Applying these aggregations to a column where the average cannot be computed will result in an error. For example, the average is not defined for a column of string values. For more information on removing columns from a table, see drop_columns
. The syntax for using drop_columns
is result = source.drop_columns(cols=["Col1", "Col2"]).sum_by(by=["Col3", "Col4"])
.
sum_by
In this example, sum_by
calculates the total sum of test scores for each Name
. Because a sum cannot be computed for the string column Subject
, this column is dropped before applying sum_by
.
sum_table = source.drop_columns(cols=["Subject"]).sum_by(by=["Name"])
- sum_table
avg_by
In this example, avg_by
calculates the average (mean) of test scores for each Name
. Because an average cannot be computed for the string column Subject
, this column is dropped before applying avg_by
.
mean = source.drop_columns(cols=["Subject"]).avg_by(by=["Name"])
- mean
std_by
In this example, std_by
calculates the sample standard deviation of test scores for each Name
. Because a sample standard deviation cannot be computed for the string column Subject
, this column is dropped before applying std_by
.
std_dev = source.drop_columns(cols=["Subject"]).std_by(by=["Name"])
- std_dev
var_by
In this example, var_by
calculates the sample variance of test scores for each Name
. Because sample variance cannot be computed for the string column Subject
, this column is dropped before applying var_by
.
var = source.drop_columns(cols=["Subject"]).var_by(by=["Name"])
- var
median_by
In this example, median_by
calculates the median of test scores for each Name
. Because a median cannot be computed for the string column Subject
, this column is dropped before applying median_by
.
median = source.drop_columns(cols=["Subject"]).median_by(by=["Name"])
- median
min_by
In this example, min_by
calculates the minimum of test scores for each Name
. Because a minimum cannot be computed for the string column Subject
, this column is dropped before applying min_by
.
minimum = source.drop_columns(cols=["Subject"]).min_by(by=["Name"])
- minimum
max_by
In this example, max_by
calculates the maximum of test scores for each Name
. Because a maximum cannot be computed for the string column Subject
, this column is dropped before applying max_by
.
maximum = source.drop_columns(cols=["Subject"]).max_by(by=["Name"])
- maximum
Aggregate columns in the UI
Single aggregations can be performed in the UI using the Aggregate Columns feature.
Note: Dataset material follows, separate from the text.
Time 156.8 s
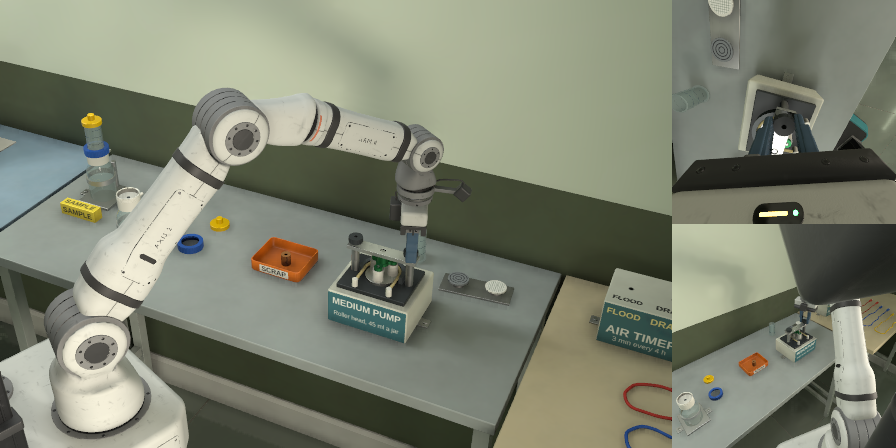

However, rather than adding the aggregation in its own column as shown in the programmatic examples above, the aggregation is added as a row to the top or bottom of the table. Column data is aggregated using the operation of your choice. This is useful for quickly calculating the sum, average, or other aggregate of a column.
In the example below, we add an Average row and a Minimum row to the top of the table:
These aggregations can be re-ordered, edited, or deleted from the Aggregate Columns dialog.